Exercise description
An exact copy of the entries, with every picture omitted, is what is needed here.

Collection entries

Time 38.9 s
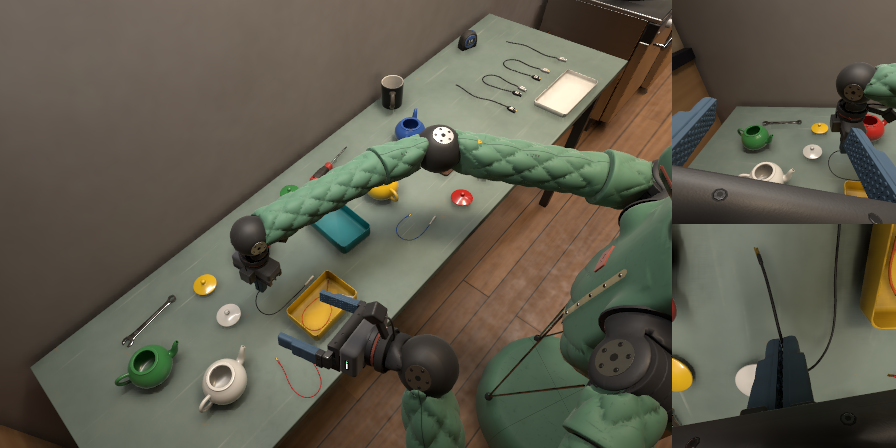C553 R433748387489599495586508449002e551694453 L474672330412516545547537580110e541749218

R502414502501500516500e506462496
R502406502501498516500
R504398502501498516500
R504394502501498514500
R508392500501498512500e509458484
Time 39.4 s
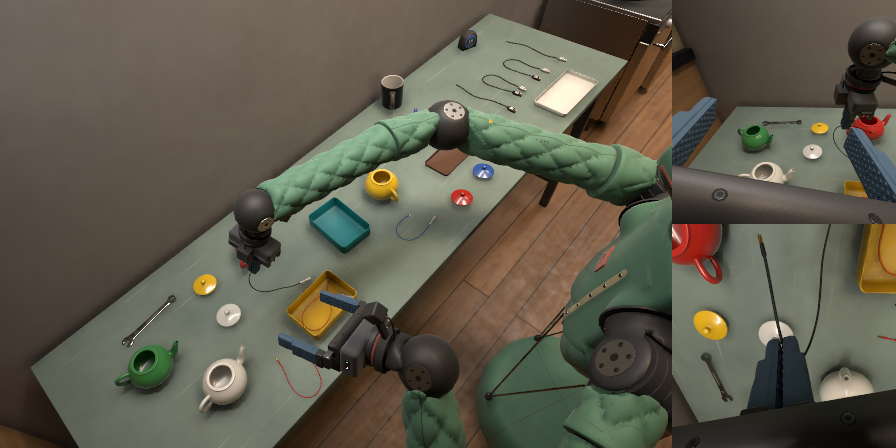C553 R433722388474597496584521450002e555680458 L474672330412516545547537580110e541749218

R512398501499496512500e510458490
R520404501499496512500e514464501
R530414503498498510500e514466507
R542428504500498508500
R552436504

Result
Time 38.9 s
C553 R433748387489599495586508449002e551694453 L474672330412516545547537580110e541749218

R502414502501500516500e506462496
R502406502501498516500
R504398502501498516500
R504394502501498514500
R508392500501498512500e509458484
Time 39.4 s
C553 R433722388474597496584521450002e555680458 L474672330412516545547537580110e541749218

R512398501499496512500e510458490
R520404501499496512500e514464501
R530414503498498510500e514466507
R542428504500498508500
R552436504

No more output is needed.